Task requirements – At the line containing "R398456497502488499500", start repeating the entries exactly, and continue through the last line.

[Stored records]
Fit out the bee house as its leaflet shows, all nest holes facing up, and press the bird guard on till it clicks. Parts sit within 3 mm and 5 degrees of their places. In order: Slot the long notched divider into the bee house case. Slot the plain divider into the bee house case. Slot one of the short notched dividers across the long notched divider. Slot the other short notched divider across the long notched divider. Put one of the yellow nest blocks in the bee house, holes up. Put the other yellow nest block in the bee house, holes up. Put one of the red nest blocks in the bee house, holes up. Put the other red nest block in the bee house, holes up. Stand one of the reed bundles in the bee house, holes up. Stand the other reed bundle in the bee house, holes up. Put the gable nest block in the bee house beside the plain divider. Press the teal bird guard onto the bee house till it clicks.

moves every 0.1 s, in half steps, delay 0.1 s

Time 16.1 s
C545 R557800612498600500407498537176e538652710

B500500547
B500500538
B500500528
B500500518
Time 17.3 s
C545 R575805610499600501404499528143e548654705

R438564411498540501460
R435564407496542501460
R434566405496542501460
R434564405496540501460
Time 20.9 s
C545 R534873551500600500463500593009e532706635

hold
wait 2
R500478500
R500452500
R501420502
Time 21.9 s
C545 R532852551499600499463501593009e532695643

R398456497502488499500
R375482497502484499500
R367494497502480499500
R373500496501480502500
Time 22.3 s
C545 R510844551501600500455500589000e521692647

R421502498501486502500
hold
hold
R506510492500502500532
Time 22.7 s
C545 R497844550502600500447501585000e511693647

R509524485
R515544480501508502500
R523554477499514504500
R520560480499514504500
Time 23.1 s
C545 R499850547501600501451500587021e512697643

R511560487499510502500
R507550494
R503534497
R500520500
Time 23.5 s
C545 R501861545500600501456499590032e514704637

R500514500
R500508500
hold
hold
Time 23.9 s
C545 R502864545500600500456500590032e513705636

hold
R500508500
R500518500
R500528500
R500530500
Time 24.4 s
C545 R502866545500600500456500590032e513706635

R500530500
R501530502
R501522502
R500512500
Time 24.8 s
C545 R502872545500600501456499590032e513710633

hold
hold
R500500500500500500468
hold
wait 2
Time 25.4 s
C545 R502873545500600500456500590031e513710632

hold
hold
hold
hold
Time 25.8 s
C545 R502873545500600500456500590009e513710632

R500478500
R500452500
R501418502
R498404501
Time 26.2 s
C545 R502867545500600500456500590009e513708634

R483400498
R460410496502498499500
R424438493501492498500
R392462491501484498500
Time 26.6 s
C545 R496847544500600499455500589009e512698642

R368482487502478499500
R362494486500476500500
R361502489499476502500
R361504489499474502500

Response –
R398456497502488499500
R375482497502484499500
R367494497502480499500
R373500496501480502500
Time 22.3 s
C545 R510844551501600500455500589000e521692647

R421502498501486502500
hold
hold
R506510492500502500532
Time 22.7 s
C545 R497844550502600500447501585000e511693647

R509524485
R515544480501508502500
R523554477499514504500
R520560480499514504500
Time 23.1 s
C545 R499850547501600501451500587021e512697643

R511560487499510502500
R507550494
R503534497
R500520500
Time 23.5 s
C545 R501861545500600501456499590032e514704637

R500514500
R500508500
hold
hold
Time 23.9 s
C545 R502864545500600500456500590032e513705636

hold
R500508500
R500518500
R500528500
R500530500
Time 24.4 s
C545 R502866545500600500456500590032e513706635

R500530500
R501530502
R501522502
R500512500
Time 24.8 s
C545 R502872545500600501456499590032e513710633

hold
hold
R500500500500500500468
hold
wait 2
Time 25.4 s
C545 R502873545500600500456500590031e513710632

hold
hold
hold
hold
Time 25.8 s
C545 R502873545500600500456500590009e513710632

R500478500
R500452500
R501418502
R498404501
Time 26.2 s
C545 R502867545500600500456500590009e513708634

R483400498
R460410496502498499500
R424438493501492498500
R392462491501484498500
Time 26.6 s
C545 R496847544500600499455500589009e512698642

R368482487502478499500
R362494486500476500500
R361502489499476502500
R361504489499474502500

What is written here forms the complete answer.